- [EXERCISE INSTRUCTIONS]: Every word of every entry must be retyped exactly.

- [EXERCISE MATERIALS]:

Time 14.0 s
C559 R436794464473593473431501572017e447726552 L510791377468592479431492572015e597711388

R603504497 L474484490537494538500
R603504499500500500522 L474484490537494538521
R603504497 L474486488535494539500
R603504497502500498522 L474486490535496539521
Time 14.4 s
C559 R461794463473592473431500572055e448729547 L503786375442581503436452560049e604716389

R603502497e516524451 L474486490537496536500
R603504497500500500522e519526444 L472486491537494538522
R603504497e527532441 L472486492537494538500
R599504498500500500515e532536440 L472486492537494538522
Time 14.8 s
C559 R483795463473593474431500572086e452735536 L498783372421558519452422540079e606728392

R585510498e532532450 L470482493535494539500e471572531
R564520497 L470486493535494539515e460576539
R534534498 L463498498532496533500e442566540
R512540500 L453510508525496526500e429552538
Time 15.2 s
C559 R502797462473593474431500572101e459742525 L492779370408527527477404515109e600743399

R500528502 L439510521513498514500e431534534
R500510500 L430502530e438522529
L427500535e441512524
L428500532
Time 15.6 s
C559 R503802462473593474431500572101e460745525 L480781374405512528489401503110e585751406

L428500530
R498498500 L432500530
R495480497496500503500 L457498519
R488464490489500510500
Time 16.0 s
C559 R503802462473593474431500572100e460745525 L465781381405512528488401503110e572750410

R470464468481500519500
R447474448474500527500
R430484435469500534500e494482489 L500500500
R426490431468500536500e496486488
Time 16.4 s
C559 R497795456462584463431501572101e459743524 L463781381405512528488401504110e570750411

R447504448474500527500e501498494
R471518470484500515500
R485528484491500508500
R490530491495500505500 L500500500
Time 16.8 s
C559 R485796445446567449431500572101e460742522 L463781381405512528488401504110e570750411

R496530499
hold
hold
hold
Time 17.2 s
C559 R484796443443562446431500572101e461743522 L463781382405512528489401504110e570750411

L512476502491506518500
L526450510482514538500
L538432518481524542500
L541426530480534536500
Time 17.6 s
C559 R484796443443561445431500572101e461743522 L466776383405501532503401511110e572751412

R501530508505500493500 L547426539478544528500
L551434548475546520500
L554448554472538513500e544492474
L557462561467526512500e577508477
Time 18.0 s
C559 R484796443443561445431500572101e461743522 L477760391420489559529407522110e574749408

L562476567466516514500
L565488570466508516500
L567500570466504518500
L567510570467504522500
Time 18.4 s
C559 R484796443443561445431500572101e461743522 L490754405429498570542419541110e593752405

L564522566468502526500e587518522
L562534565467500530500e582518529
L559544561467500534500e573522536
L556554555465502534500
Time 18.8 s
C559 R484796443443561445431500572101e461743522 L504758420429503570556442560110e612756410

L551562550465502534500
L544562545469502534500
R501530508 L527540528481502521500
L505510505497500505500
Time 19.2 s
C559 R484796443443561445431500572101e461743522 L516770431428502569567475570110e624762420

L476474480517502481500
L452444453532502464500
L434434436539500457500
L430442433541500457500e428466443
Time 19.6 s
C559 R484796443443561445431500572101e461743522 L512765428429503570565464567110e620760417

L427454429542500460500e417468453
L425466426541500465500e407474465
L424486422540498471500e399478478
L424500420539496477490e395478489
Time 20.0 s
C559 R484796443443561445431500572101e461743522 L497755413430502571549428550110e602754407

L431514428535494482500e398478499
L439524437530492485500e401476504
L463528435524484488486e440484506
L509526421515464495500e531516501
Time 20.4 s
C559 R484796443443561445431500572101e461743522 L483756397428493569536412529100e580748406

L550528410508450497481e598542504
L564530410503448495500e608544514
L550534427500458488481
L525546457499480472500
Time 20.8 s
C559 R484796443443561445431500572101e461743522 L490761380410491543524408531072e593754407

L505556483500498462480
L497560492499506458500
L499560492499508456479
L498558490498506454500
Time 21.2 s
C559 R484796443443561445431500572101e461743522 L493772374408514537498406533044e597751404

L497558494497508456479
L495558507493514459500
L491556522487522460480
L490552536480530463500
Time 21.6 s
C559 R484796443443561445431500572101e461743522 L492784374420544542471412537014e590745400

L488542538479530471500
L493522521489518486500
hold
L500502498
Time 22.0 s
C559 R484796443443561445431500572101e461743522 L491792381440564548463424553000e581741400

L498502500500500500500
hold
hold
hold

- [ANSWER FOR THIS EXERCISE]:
Time 14.0 s
C559 R436794464473593473431501572017e447726552 L510791377468592479431492572015e597711388

R603504497 L474484490537494538500
R603504499500500500522 L474484490537494538521
R603504497 L474486488535494539500
R603504497502500498522 L474486490535496539521
Time 14.4 s
C559 R461794463473592473431500572055e448729547 L503786375442581503436452560049e604716389

R603502497e516524451 L474486490537496536500
R603504497500500500522e519526444 L472486491537494538522
R603504497e527532441 L472486492537494538500
R599504498500500500515e532536440 L472486492537494538522
Time 14.8 s
C559 R483795463473593474431500572086e452735536 L498783372421558519452422540079e606728392

R585510498e532532450 L470482493535494539500e471572531
R564520497 L470486493535494539515e460576539
R534534498 L463498498532496533500e442566540
R512540500 L453510508525496526500e429552538
Time 15.2 s
C559 R502797462473593474431500572101e459742525 L492779370408527527477404515109e600743399

R500528502 L439510521513498514500e431534534
R500510500 L430502530e438522529
L427500535e441512524
L428500532
Time 15.6 s
C559 R503802462473593474431500572101e460745525 L480781374405512528489401503110e585751406

L428500530
R498498500 L432500530
R495480497496500503500 L457498519
R488464490489500510500
Time 16.0 s
C559 R503802462473593474431500572100e460745525 L465781381405512528488401503110e572750410

R470464468481500519500
R447474448474500527500
R430484435469500534500e494482489 L500500500
R426490431468500536500e496486488
Time 16.4 s
C559 R497795456462584463431501572101e459743524 L463781381405512528488401504110e570750411

R447504448474500527500e501498494
R471518470484500515500
R485528484491500508500
R490530491495500505500 L500500500
Time 16.8 s
C559 R485796445446567449431500572101e460742522 L463781381405512528488401504110e570750411

R496530499
hold
hold
hold
Time 17.2 s
C559 R484796443443562446431500572101e461743522 L463781382405512528489401504110e570750411

L512476502491506518500
L526450510482514538500
L538432518481524542500
L541426530480534536500
Time 17.6 s
C559 R484796443443561445431500572101e461743522 L466776383405501532503401511110e572751412

R501530508505500493500 L547426539478544528500
L551434548475546520500
L554448554472538513500e544492474
L557462561467526512500e577508477
Time 18.0 s
C559 R484796443443561445431500572101e461743522 L477760391420489559529407522110e574749408

L562476567466516514500
L565488570466508516500
L567500570466504518500
L567510570467504522500
Time 18.4 s
C559 R484796443443561445431500572101e461743522 L490754405429498570542419541110e593752405

L564522566468502526500e587518522
L562534565467500530500e582518529
L559544561467500534500e573522536
L556554555465502534500
Time 18.8 s
C559 R484796443443561445431500572101e461743522 L504758420429503570556442560110e612756410

L551562550465502534500
L544562545469502534500
R501530508 L527540528481502521500
L505510505497500505500
Time 19.2 s
C559 R484796443443561445431500572101e461743522 L516770431428502569567475570110e624762420

L476474480517502481500
L452444453532502464500
L434434436539500457500
L430442433541500457500e428466443
Time 19.6 s
C559 R484796443443561445431500572101e461743522 L512765428429503570565464567110e620760417

L427454429542500460500e417468453
L425466426541500465500e407474465
L424486422540498471500e399478478
L424500420539496477490e395478489
Time 20.0 s
C559 R484796443443561445431500572101e461743522 L497755413430502571549428550110e602754407

L431514428535494482500e398478499
L439524437530492485500e401476504
L463528435524484488486e440484506
L509526421515464495500e531516501
Time 20.4 s
C559 R484796443443561445431500572101e461743522 L483756397428493569536412529100e580748406

L550528410508450497481e598542504
L564530410503448495500e608544514
L550534427500458488481
L525546457499480472500
Time 20.8 s
C559 R484796443443561445431500572101e461743522 L490761380410491543524408531072e593754407

L505556483500498462480
L497560492499506458500
L499560492499508456479
L498558490498506454500
Time 21.2 s
C559 R484796443443561445431500572101e461743522 L493772374408514537498406533044e597751404

L497558494497508456479
L495558507493514459500
L491556522487522460480
L490552536480530463500
Time 21.6 s
C559 R484796443443561445431500572101e461743522 L492784374420544542471412537014e590745400

L488542538479530471500
L493522521489518486500
hold
L500502498
Time 22.0 s
C559 R484796443443561445431500572101e461743522 L491792381440564548463424553000e581741400

L498502500500500500500
hold
hold
hold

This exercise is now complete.